Patrząc na ocenę i miejsce w rankingu spodziewałem się, że to może być najlepszy film o Thorze ( 1 część super, druga średnia ). Zawiodłem się nieco. Zaraz napiszę dlaczego. Zaczynając od plusów
+ Gra aktorska - Hemsworth, Blanchett, Hiddleston, Urban świetni. Reszta bardzo dobrze.
+ Wizualnie niektóre miejsca i sceny - armia Asgardu świetnie, szkoda tylko że tak szybko ją rozniesiono.
+ Walka Thor - Hulk
+ Wątek Asgardu porządny, sceny tam znacznie lepsze niż na tej planecie z Thorem
+ Muzyka
+ Potwór, z którym walczył na początku Thor i później rozwalił Asgard. Rewelka
+ Postać wojownika Skurge'a, nie wiem skąd średnia 7.0 za tą rolę, bo podobał mi się najbardziej w całym filmie. Żal go było gdy zginął, polubiłem go najbardziej ze wszystkich. Wizualnie i aktorsko też super.
+ Bitwa na końcu
Minusy
- Nędzny humor na każdym kroku, który psuł cały film. Gdyby ten film był poważniejszy, to być może nawet dałbym 9.
- Za dużo Sci-Fi - Więcej niż w poprzednich częściach. Przesadzili mocno. Zwłaszcza z ewakuacją Asgardu pod koniec.

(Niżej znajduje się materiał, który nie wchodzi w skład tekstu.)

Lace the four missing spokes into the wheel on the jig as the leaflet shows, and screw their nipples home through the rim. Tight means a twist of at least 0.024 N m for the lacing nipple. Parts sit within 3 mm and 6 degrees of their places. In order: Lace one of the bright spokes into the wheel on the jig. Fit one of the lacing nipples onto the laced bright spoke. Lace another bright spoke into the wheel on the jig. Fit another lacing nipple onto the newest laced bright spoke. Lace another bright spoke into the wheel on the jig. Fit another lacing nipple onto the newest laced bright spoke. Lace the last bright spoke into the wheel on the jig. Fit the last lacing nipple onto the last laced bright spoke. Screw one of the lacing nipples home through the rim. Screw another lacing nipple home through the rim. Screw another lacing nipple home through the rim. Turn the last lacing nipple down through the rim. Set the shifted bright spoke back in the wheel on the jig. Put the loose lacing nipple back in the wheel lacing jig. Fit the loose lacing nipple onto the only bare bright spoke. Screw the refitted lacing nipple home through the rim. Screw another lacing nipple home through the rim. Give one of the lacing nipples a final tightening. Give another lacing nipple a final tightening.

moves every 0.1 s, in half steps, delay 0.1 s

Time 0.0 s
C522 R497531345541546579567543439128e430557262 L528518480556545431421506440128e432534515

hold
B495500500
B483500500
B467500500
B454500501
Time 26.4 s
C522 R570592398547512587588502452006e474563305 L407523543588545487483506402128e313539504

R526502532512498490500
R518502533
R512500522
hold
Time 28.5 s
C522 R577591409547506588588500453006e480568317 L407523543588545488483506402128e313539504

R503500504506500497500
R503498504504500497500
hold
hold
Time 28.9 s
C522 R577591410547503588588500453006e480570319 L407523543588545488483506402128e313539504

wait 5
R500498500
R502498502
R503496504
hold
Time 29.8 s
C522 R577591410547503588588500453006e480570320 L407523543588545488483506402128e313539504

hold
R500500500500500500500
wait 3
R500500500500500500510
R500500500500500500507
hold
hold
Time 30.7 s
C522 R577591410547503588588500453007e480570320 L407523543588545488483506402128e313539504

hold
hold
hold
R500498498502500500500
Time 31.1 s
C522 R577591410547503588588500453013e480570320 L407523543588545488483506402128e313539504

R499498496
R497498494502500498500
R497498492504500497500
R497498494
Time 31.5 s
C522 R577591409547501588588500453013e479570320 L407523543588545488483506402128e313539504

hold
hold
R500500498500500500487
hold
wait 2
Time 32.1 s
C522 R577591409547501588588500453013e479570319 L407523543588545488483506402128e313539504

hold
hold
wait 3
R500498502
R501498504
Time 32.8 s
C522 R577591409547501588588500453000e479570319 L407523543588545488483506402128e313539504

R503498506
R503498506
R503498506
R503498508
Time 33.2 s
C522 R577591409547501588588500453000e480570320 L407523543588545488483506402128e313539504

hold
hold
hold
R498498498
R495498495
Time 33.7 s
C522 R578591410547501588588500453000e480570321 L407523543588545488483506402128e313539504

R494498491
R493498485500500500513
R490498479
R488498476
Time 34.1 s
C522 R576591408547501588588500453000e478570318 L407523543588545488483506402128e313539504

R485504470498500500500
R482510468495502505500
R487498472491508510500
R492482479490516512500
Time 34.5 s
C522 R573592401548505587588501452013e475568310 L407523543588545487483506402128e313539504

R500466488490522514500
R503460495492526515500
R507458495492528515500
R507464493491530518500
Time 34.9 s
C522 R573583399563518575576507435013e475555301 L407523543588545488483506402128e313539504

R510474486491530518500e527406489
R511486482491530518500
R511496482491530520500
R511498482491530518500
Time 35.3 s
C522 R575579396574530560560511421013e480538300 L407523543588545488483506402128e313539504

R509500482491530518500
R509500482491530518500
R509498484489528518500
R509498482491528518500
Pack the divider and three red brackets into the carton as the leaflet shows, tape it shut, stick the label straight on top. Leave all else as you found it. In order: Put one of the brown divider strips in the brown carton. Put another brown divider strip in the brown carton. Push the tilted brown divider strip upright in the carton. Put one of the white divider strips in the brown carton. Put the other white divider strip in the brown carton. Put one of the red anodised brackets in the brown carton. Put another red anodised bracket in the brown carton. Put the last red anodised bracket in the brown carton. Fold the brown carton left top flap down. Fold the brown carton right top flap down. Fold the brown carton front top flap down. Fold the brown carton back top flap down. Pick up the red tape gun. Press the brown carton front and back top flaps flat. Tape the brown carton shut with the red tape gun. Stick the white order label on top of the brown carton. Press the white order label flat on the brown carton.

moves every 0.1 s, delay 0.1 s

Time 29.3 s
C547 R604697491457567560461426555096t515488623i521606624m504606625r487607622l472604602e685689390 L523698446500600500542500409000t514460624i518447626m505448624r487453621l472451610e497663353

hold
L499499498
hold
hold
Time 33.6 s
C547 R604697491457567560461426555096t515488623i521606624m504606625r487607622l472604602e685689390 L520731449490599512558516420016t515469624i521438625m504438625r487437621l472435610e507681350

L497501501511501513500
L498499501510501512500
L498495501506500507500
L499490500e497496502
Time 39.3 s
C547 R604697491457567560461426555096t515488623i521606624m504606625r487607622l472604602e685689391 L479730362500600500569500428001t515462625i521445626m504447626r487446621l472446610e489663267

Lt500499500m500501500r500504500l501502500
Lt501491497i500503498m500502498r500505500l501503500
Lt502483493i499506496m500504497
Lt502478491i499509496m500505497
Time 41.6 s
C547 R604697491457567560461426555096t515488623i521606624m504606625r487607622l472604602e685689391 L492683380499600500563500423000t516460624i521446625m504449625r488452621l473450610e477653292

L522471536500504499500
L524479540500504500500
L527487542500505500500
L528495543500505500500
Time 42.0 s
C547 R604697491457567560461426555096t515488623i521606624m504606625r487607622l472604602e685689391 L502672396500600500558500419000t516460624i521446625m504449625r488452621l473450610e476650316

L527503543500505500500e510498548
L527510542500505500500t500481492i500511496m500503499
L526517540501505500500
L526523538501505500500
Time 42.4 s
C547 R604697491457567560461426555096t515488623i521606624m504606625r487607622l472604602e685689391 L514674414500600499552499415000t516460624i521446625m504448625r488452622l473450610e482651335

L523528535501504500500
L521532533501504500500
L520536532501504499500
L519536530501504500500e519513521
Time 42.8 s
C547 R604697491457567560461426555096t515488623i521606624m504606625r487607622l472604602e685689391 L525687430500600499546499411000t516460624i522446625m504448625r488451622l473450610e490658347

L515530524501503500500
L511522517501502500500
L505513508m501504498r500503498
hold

- Za mało scen w Asgardzie, za dużo na planecie u Thora. Przedłużali tam masakrycznie, chyba większość filmu toczy się właśnie tam.
- Śmierć Odyna
- Zniszczenie Asgardu
- Mogli rozszerzyć wątek Heli i Skurge'a.
- Fenrir
- Drewniany Mark Ruffalo, najgorsza jego gra w historii. Poziom niżej od najsłabszego aktora drugiego planu.
- Ten kamienny stwór ze śmieciowym humorem w ogóle nie pasował do takiego filmu.
Największe minusy to te dwa pierwsze. Gdyby nie one, to film mógłby dostać 9. Wątki Asgardu moim zdaniem są naprawdę świetne, szkoda że ich nie wykorzystano.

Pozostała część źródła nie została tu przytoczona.